Sommer: Yesterday evening I spoke with a colleague about the
discussion we’re having today. His father was a cavalry captain in the
First World War. And he said to me: “We were sitting together one evening
back then, on a cold winter’s night in 1945, when the Nuremberg Trials
had just begun, and [information about war crimes] was being published
for the first time in Germany. My father looked at us and said, very sadly,
‘You consider us all murderers.’” I think that this quiet accusation
coerces us still today. I think that we have also established that today,
in this discussion, to the extent that it was a dialogue between generations.
I am not a military historian, but I am a historian
of the Second World War and I have concerned myself with these matters
intensively. I believe that it is an established fact that the Wehrmacht
committed acts of organized murder and terror. But I also think that it
is a fact that not every member of the Wehrmacht was a murderer
and a terrorist. We ought to be able to agree to that, at least. There
were many murderers and terrorists, too many, but not all were. I can live
with a characterization taken from the Bundeswehr’s Tradition Decree: “To
some extent, the armed forces under National Socialism became entangled
in guilt, but to some extent they were innocently misused.” I think that’s
the way it was.
Schmidt: Since we’re concluding now, there’s one more thing I’d
like to say. I believe it is an objective fact that the great majority
of all Germans—not just members of the Wehrmacht—aided and abetted
Hitler’s war…and I mean “to aid and abet” in the sense of criminal law.
Soldiers, civil servants, workers, industrial employees, the personnel
of railroads and the postal system, almost everyone really, including even
the Nazis’ declared enemies and also my half-Jewish father, a civil servant
who served in the Home Guard at the very end of the war. That is
my opinion, which I published in a book two years ago.
But I also want to add another thing. The danger
of totalitarian ideologies persists now and into the future. They could
rise again: the willingness to believe in this or that doctrine of political
salvation, the consciousness of belonging to an entitled élite,
as well as the link between idealism and the use of force.

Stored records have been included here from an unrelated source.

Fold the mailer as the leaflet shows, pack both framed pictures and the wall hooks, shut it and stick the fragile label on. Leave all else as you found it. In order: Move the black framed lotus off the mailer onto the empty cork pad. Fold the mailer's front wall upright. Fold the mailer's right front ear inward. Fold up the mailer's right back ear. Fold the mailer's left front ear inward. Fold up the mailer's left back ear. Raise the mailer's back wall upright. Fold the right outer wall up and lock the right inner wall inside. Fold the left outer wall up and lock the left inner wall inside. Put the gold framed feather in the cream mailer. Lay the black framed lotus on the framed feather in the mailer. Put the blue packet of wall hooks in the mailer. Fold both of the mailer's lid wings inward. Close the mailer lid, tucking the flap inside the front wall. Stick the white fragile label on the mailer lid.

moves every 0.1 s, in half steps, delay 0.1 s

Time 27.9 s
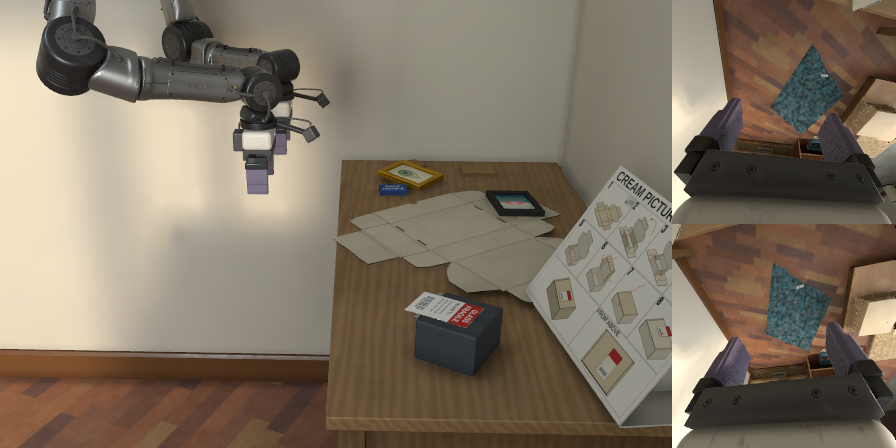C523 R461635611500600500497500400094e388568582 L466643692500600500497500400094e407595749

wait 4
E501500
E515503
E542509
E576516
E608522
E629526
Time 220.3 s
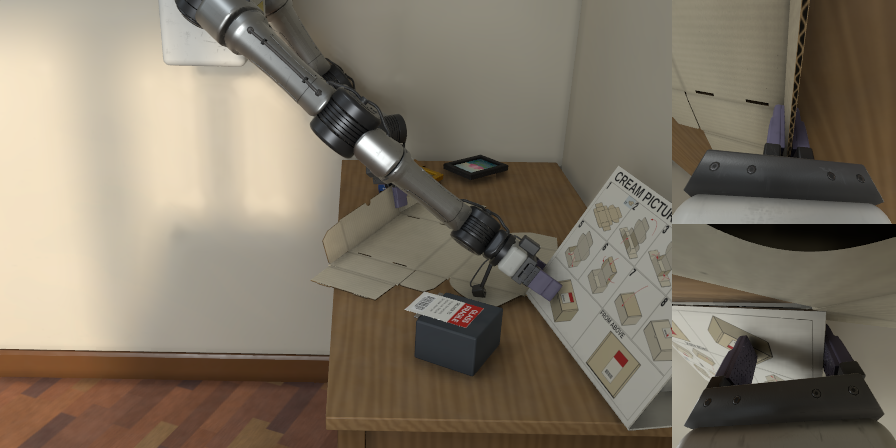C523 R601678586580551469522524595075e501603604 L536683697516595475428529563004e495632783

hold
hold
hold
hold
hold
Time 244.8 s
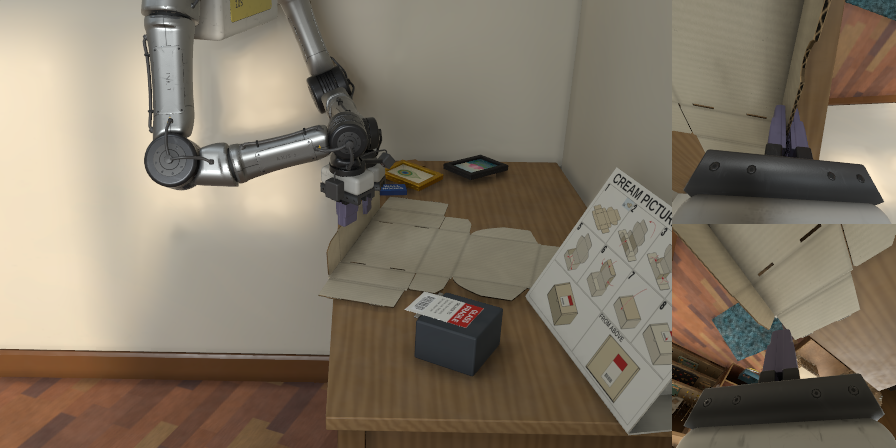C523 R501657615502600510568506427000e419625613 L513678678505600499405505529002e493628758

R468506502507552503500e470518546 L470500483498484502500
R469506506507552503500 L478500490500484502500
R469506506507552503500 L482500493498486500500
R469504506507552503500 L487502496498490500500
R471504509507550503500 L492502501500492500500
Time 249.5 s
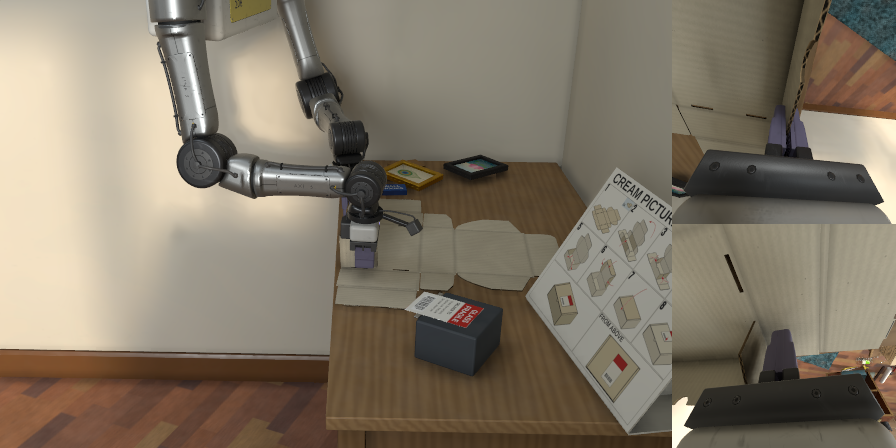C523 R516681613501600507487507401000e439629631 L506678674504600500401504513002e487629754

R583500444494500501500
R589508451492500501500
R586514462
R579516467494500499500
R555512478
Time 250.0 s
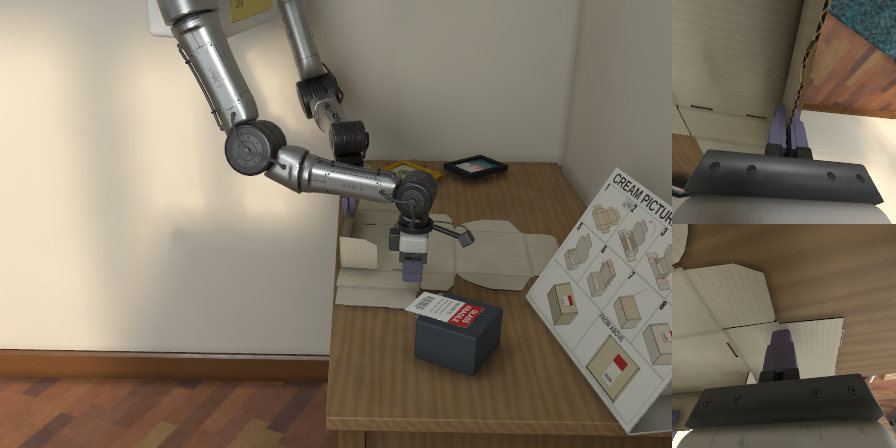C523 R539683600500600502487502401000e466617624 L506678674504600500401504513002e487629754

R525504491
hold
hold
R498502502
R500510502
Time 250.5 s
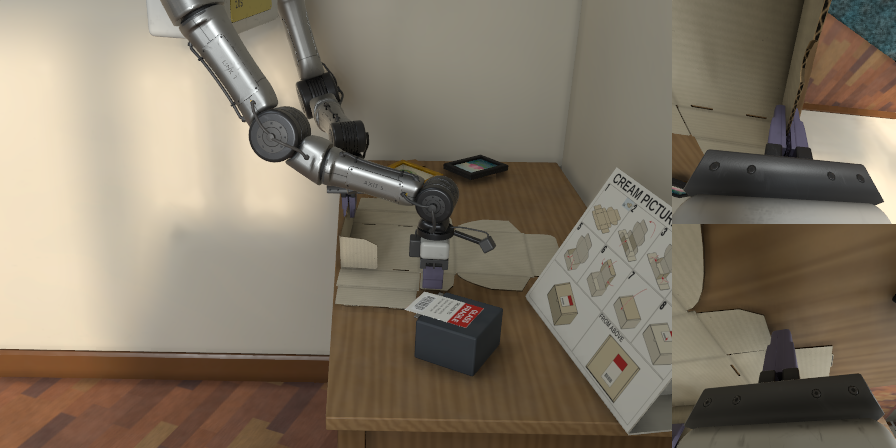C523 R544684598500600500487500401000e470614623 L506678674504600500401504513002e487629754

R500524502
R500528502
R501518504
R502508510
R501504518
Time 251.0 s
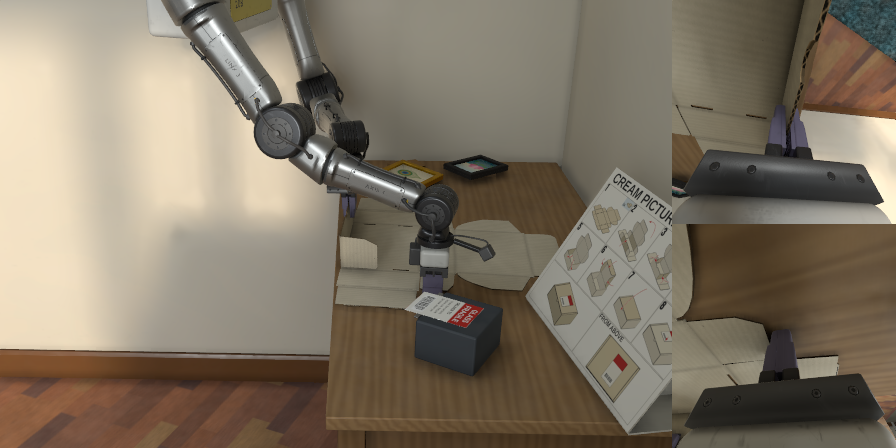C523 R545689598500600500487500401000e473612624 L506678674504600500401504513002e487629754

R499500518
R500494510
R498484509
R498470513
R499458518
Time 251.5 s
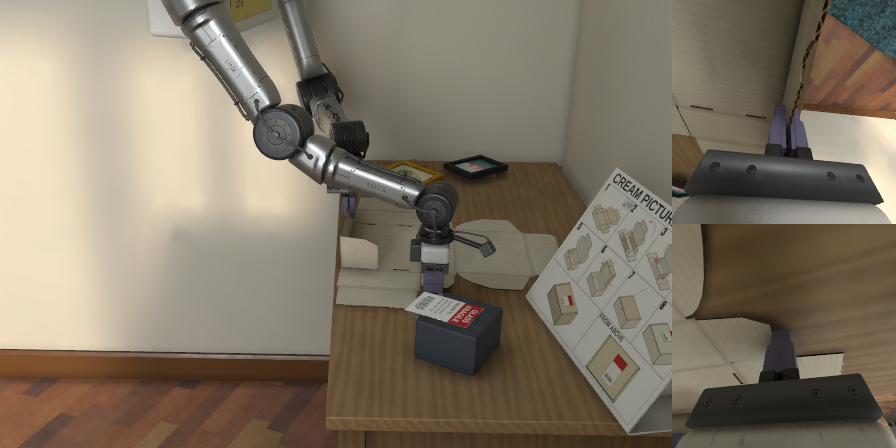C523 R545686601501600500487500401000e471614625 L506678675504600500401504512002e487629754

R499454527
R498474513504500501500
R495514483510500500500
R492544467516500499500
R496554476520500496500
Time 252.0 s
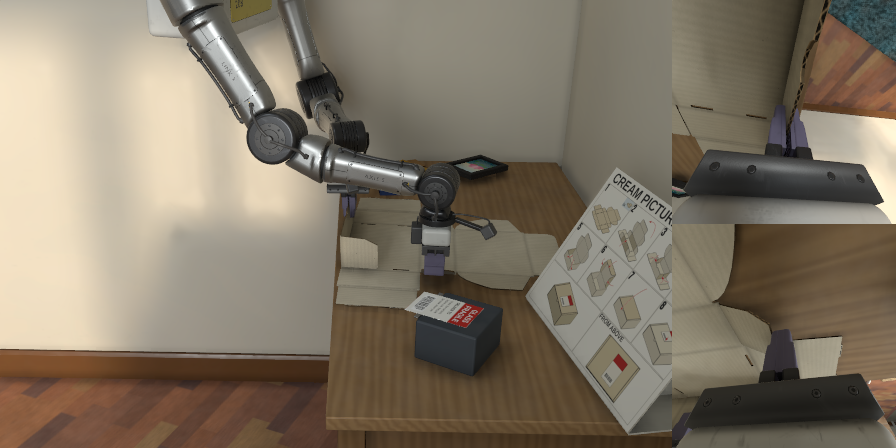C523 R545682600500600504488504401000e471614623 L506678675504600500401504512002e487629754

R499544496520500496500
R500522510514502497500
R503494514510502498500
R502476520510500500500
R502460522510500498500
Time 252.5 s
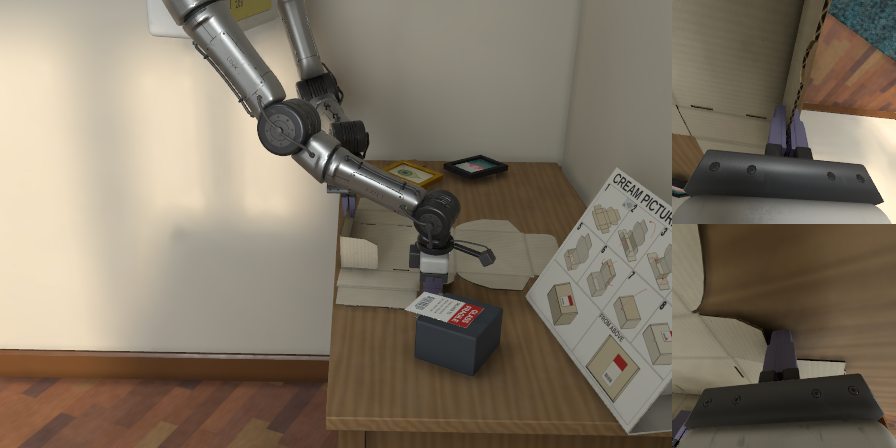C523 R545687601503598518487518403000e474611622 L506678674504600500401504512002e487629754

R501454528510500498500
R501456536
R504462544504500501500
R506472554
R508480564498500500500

I believe—and Mr. Heer would not suggest it—that this is not
merely the opinion of a man who is twice as old as he is, but an opinion
that could ascribe to. Our opinions are not so far apart.
Heer: D’accord. When we talk about the Wehrmacht
and about the Second World War, we have to keep the entire century in mind
and its massive increase in brutality, which the First World War had caused
already [in 1914]. But in this context as well, it is necessary to put
the war conducted by the German Wehrmacht into a singular category,
especially the period between 1941 and 1945. My wish is not to condemn,
but to learn what caused it and how it operated. Perhaps then we will be
able to prevent it from happening again.